Wrightson announced in January 2017 that he was retiring because of his battle with cancer. He died on March 18, 2017, at the age of 68. The next day, Liz Wrightson confirmed that his death followed a long battle with brain cancer. “The First Day of the Rest of Your Life”, the April 2, 2017 season 7 finale of the TV series The Walking Dead, was dedicated to Wrightson’s memory.
Jay Lynch (January 7, 1945 – March 5, 2017) was an American cartoonist who played a key role in the underground comix movement with his Bijou Funnies and other titles. He is best known for his comic strip Nard n’ Pat. His work is sometimes signed Jayzey Lynch. Lynch was the main writer for Bazooka Joe comics from 1967 to 1990; he contributed to Mad, and in the 2000s expanded into the children’s book field.

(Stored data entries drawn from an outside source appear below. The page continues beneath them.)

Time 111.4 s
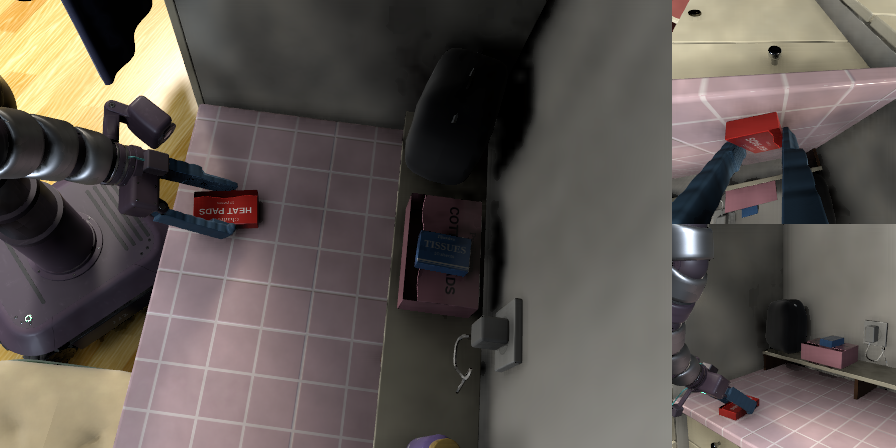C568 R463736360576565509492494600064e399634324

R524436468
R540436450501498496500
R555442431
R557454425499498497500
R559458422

Beginning in 1968, Lynch became a major contributor to Topps’ Wacky Packages and Garbage Pail Kids, a series of trading cards produced by the Topps Company, originally released in 1985 and designed to parody the Cabbage Patch Kids dolls, which were immensely popular at the time. Each sticker card features a Garbage Pail Kid character having some comical abnormality, deformity, and/or suffering a terrible fate, with a humorous, word play-rich character name such as Glandular Angela or Half-Nelson. Two versions of each card were produced, with variations featuring the same artwork but a different character name denoted by an “a” or “b” letter after the card number. The sticker fronts are die-cut so just the kid with its nameplate and the GPK logo can be peeled from the backing. The commercial success of the trading cards led to the production of a live-action movie, The Garbage Pail Kids Movie, in 1987. An animated television series was also created, but its initial scheduled broadcast in the US was postponed due to parental complaints. The show did make a brief appearance on US television years after it was originally intended to air and was also briefly aired in Europe. The movie was released on DVD by MGM Home Entertainment on July 12, 2005 (the original VHS had been distributed by Paramount), and the cartoon series was later also released on DVD by CBS Home Entertainment on April 4, 2006 (coincidentally with distribution by Paramount). A similar set of 160 trading cards called The Sloppy Slobs were released in Italy in 1993. During the peak of the cards success they were banned in schools as a distraction to the educational process.
In June 2009, Jay Lynch was nominated for a Harvey Award in the category of “Best Cover Artist” for his Mineshaft #23 cover.
Lynch died from complications of lung cancer on March 5, 2017 in Candor, New York.